Given:  kinetic energy of a body is increased by 44%.

To find: percentage change in momentum.

Solution: Let the initial kinetic energy be K.E.i

Then the final kinetic energy will be given by as per the question:

           K.E.f = K.E.i + K.E.i × 44%

           K.E.f = K.E.i + K.E.i × 44/ 100

            K.E.f = 144 K.E.i/100 _____(1)

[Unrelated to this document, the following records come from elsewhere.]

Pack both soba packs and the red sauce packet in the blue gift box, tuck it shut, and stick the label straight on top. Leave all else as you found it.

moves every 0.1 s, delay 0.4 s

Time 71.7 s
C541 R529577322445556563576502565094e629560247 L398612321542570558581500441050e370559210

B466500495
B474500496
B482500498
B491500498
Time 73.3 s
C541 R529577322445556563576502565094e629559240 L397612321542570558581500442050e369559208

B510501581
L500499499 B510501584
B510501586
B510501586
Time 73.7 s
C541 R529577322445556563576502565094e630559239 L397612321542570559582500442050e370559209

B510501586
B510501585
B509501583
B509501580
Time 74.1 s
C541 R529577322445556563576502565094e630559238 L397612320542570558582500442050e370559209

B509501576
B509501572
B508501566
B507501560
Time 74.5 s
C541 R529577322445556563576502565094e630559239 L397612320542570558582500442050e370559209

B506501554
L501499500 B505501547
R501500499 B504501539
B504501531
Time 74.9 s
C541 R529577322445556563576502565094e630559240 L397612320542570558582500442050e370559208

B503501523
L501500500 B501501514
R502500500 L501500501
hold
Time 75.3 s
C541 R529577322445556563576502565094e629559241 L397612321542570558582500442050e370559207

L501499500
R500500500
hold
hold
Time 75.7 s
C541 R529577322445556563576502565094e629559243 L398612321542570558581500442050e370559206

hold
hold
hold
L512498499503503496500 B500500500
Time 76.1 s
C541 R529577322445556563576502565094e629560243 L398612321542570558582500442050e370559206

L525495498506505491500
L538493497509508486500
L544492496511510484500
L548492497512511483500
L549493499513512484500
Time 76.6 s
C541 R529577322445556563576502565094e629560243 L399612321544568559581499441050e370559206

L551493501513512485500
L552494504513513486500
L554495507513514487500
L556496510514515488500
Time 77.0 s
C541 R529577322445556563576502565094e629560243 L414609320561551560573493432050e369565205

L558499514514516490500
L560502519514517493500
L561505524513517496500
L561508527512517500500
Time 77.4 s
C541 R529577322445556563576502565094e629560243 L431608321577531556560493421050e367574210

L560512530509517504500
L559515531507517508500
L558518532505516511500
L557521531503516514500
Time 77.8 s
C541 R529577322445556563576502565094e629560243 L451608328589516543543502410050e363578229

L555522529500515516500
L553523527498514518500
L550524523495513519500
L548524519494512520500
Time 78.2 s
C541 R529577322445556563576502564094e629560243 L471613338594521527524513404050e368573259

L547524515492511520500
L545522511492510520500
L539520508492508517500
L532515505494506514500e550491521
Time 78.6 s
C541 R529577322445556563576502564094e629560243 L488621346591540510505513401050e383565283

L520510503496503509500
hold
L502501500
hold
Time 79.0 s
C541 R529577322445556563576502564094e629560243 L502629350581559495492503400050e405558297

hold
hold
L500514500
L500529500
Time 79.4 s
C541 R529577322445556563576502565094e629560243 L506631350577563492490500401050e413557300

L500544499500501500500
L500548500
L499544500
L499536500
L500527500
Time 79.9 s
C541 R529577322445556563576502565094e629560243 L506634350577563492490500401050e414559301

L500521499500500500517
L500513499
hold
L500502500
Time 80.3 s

Now, through the concept of error analysis, we know that the % change in momentum is given by ;

      % change in p =( Pf - Pi / Pi) × 100

Putting the given values in the formula, we get:

⇒ ( √2mK.E.f - √2mK.E.i / √2mK.E.i ) × 100

⇒√2m/ √2m ( √K.E.f - √K.E.i / √K.E.i ) × 100

⇒ (√144K.E.i/100 - √K.E.i / √K.E.i ) × 100

⇒ √K.E.i / √K.E.i ( √144/100 - 1/ 1) × 100

⇒ ( 12 - 10/10/1 ) × 100

⇒ 2/ 10 × 100

⇒ 20%

Hence, the % change in momentum is 20%.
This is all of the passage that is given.